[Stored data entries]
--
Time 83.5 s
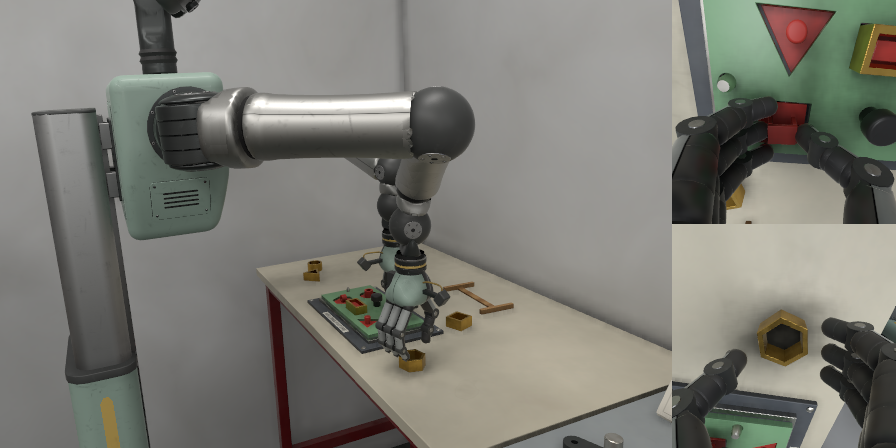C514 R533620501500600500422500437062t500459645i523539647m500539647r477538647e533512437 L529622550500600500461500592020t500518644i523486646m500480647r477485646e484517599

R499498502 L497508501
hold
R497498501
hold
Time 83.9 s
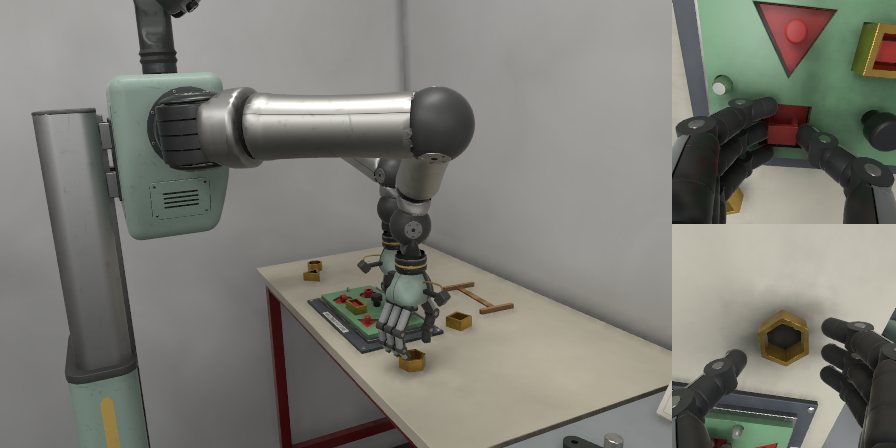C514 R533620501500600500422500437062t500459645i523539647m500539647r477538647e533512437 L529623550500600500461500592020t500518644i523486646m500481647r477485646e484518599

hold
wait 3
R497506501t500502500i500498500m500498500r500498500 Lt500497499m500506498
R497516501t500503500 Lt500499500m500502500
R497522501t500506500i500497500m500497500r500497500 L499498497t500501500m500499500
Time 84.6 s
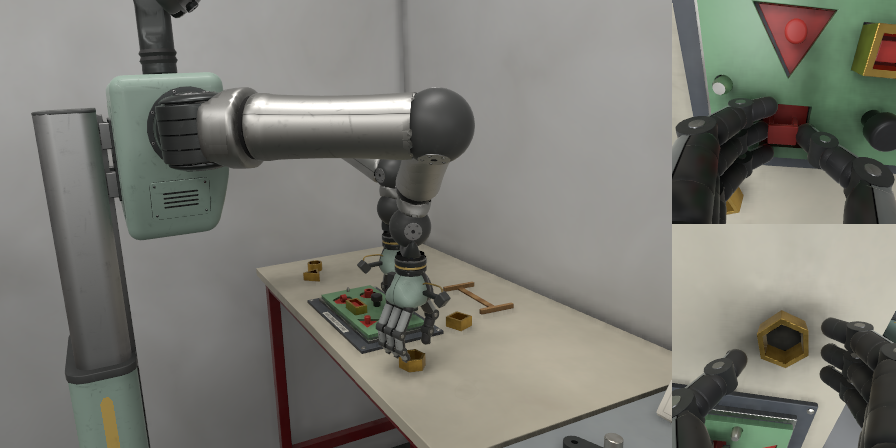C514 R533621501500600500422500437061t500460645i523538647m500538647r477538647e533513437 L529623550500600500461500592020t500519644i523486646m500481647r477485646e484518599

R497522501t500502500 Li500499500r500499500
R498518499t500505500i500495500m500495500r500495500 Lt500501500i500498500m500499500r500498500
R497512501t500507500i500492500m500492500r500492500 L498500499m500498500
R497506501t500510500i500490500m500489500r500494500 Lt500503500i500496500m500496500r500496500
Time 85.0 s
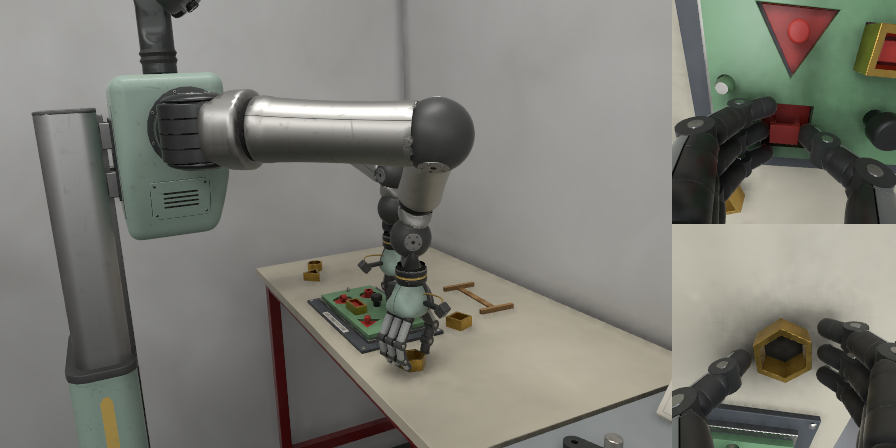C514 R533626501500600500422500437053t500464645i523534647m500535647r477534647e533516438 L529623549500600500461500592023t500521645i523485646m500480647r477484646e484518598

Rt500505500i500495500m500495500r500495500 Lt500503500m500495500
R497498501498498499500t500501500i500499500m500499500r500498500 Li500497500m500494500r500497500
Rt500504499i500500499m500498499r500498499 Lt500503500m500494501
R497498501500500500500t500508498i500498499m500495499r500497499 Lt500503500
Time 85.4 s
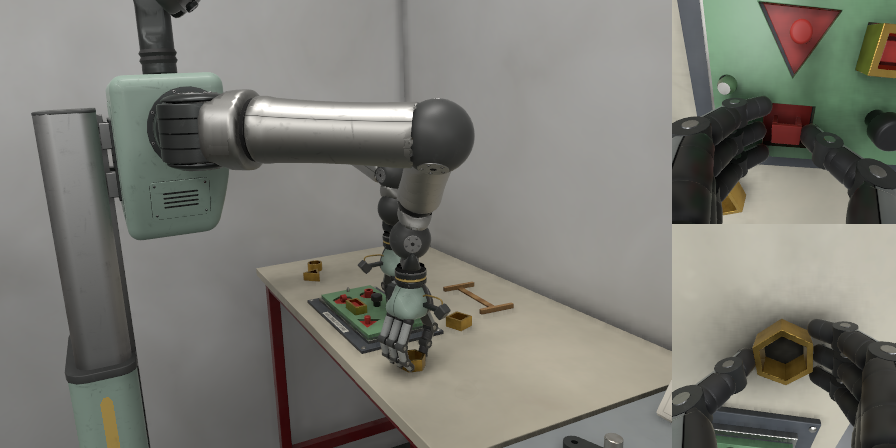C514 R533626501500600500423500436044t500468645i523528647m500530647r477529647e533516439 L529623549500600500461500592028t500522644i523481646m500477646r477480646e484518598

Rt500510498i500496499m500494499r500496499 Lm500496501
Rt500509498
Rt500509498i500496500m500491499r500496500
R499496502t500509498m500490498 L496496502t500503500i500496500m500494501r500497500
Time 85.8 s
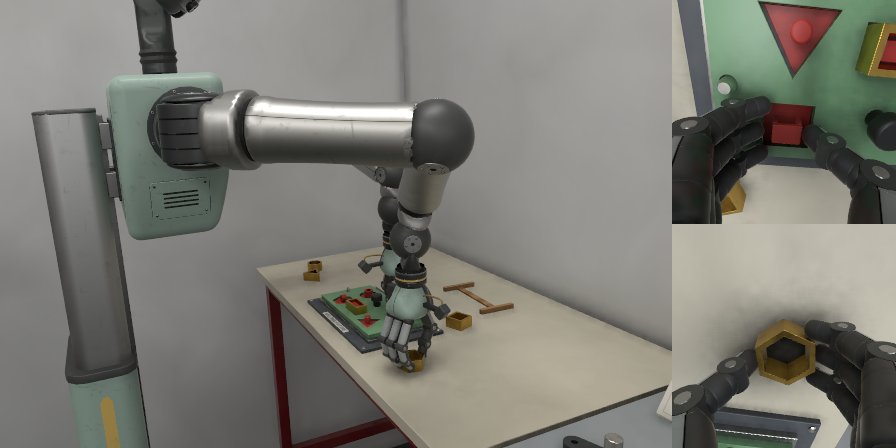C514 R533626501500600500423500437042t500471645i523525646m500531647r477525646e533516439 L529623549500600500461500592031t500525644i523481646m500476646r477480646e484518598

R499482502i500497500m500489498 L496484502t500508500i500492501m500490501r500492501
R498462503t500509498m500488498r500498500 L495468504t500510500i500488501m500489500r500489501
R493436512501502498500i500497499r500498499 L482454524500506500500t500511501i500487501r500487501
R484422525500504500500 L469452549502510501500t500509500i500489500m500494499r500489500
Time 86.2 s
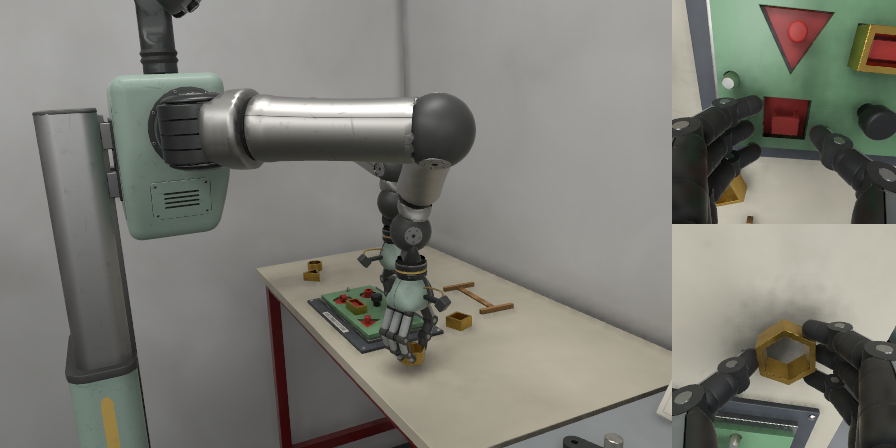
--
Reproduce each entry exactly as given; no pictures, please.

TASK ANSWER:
Time 83.5 s
C514 R533620501500600500422500437062t500459645i523539647m500539647r477538647e533512437 L529622550500600500461500592020t500518644i523486646m500480647r477485646e484517599

R499498502 L497508501
hold
R497498501
hold
Time 83.9 s
C514 R533620501500600500422500437062t500459645i523539647m500539647r477538647e533512437 L529623550500600500461500592020t500518644i523486646m500481647r477485646e484518599

hold
wait 3
R497506501t500502500i500498500m500498500r500498500 Lt500497499m500506498
R497516501t500503500 Lt500499500m500502500
R497522501t500506500i500497500m500497500r500497500 L499498497t500501500m500499500
Time 84.6 s
C514 R533621501500600500422500437061t500460645i523538647m500538647r477538647e533513437 L529623550500600500461500592020t500519644i523486646m500481647r477485646e484518599

R497522501t500502500 Li500499500r500499500
R498518499t500505500i500495500m500495500r500495500 Lt500501500i500498500m500499500r500498500
R497512501t500507500i500492500m500492500r500492500 L498500499m500498500
R497506501t500510500i500490500m500489500r500494500 Lt500503500i500496500m500496500r500496500
Time 85.0 s
C514 R533626501500600500422500437053t500464645i523534647m500535647r477534647e533516438 L529623549500600500461500592023t500521645i523485646m500480647r477484646e484518598

Rt500505500i500495500m500495500r500495500 Lt500503500m500495500
R497498501498498499500t500501500i500499500m500499500r500498500 Li500497500m500494500r500497500
Rt500504499i500500499m500498499r500498499 Lt500503500m500494501
R497498501500500500500t500508498i500498499m500495499r500497499 Lt500503500
Time 85.4 s
C514 R533626501500600500423500436044t500468645i523528647m500530647r477529647e533516439 L529623549500600500461500592028t500522644i523481646m500477646r477480646e484518598

Rt500510498i500496499m500494499r500496499 Lm500496501
Rt500509498
Rt500509498i500496500m500491499r500496500
R499496502t500509498m500490498 L496496502t500503500i500496500m500494501r500497500
Time 85.8 s
C514 R533626501500600500423500437042t500471645i523525646m500531647r477525646e533516439 L529623549500600500461500592031t500525644i523481646m500476646r477480646e484518598

R499482502i500497500m500489498 L496484502t500508500i500492501m500490501r500492501
R498462503t500509498m500488498r500498500 L495468504t500510500i500488501m500489500r500489501
R493436512501502498500i500497499r500498499 L482454524500506500500t500511501i500487501r500487501
R484422525500504500500 L469452549502510501500t500509500i500489500m500494499r500489500
Time 86.2 s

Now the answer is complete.